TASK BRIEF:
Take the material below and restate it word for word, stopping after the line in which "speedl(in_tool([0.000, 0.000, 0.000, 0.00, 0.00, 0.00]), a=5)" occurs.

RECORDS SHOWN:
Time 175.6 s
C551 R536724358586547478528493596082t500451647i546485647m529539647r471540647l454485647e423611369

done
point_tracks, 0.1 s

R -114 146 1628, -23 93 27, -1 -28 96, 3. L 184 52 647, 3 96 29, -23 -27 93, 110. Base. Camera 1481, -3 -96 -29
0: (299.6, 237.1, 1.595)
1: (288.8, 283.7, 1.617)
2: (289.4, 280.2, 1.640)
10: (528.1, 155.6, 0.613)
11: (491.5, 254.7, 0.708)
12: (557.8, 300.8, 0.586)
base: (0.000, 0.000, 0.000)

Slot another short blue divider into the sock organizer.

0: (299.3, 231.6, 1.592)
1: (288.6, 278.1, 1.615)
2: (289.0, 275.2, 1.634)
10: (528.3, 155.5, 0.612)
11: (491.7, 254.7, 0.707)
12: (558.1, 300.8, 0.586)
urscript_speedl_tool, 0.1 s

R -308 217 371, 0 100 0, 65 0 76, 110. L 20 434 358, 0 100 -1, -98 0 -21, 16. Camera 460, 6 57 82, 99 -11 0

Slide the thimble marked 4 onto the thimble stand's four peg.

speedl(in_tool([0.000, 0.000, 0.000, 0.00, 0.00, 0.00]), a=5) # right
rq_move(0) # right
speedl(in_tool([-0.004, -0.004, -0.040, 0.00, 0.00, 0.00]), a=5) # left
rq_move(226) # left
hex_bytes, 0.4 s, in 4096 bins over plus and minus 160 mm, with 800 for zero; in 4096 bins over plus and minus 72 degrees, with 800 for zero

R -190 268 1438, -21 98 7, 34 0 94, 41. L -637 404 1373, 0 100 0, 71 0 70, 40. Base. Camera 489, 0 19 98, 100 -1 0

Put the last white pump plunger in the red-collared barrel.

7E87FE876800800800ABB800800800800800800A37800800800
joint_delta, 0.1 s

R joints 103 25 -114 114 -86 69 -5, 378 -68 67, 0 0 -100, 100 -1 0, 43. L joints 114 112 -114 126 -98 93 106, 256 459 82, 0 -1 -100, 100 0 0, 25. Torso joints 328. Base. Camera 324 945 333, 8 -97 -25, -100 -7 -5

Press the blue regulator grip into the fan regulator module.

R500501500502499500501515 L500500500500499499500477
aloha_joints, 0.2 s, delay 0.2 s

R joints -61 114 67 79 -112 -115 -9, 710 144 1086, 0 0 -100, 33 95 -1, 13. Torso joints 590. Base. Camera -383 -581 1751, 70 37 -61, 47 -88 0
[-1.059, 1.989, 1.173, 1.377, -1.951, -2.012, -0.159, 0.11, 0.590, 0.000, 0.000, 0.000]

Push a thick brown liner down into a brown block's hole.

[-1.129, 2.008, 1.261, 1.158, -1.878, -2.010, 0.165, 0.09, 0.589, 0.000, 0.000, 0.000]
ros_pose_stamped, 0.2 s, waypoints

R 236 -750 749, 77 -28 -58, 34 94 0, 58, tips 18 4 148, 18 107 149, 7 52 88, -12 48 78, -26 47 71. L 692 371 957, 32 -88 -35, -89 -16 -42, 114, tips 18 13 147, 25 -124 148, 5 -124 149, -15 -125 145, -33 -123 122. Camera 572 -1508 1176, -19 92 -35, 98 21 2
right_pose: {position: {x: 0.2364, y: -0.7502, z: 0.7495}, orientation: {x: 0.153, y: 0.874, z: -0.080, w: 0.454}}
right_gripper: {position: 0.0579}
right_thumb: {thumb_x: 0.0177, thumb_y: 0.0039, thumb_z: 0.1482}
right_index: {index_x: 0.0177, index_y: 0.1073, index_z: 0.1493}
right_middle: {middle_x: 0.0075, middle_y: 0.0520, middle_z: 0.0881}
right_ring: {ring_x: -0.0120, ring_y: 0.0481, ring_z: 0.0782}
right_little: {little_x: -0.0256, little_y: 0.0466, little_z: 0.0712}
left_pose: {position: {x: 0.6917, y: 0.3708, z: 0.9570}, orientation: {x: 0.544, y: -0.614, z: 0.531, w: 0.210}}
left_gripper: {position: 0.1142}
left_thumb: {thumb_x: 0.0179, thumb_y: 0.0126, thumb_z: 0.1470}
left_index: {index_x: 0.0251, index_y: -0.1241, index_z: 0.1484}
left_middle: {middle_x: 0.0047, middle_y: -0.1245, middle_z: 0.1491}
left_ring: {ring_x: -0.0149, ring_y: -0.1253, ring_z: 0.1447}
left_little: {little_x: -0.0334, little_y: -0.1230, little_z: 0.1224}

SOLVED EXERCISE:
Time 175.6 s
C551 R536724358586547478528493596082t500451647i546485647m529539647r471540647l454485647e423611369

done
point_tracks, 0.1 s

R -114 146 1628, -23 93 27, -1 -28 96, 3. L 184 52 647, 3 96 29, -23 -27 93, 110. Base. Camera 1481, -3 -96 -29
0: (299.6, 237.1, 1.595)
1: (288.8, 283.7, 1.617)
2: (289.4, 280.2, 1.640)
10: (528.1, 155.6, 0.613)
11: (491.5, 254.7, 0.708)
12: (557.8, 300.8, 0.586)
base: (0.000, 0.000, 0.000)

Slot another short blue divider into the sock organizer.

0: (299.3, 231.6, 1.592)
1: (288.6, 278.1, 1.615)
2: (289.0, 275.2, 1.634)
10: (528.3, 155.5, 0.612)
11: (491.7, 254.7, 0.707)
12: (558.1, 300.8, 0.586)
urscript_speedl_tool, 0.1 s

R -308 217 371, 0 100 0, 65 0 76, 110. L 20 434 358, 0 100 -1, -98 0 -21, 16. Camera 460, 6 57 82, 99 -11 0

Slide the thimble marked 4 onto the thimble stand's four peg.

speedl(in_tool([0.000, 0.000, 0.000, 0.00, 0.00, 0.00]), a=5) # right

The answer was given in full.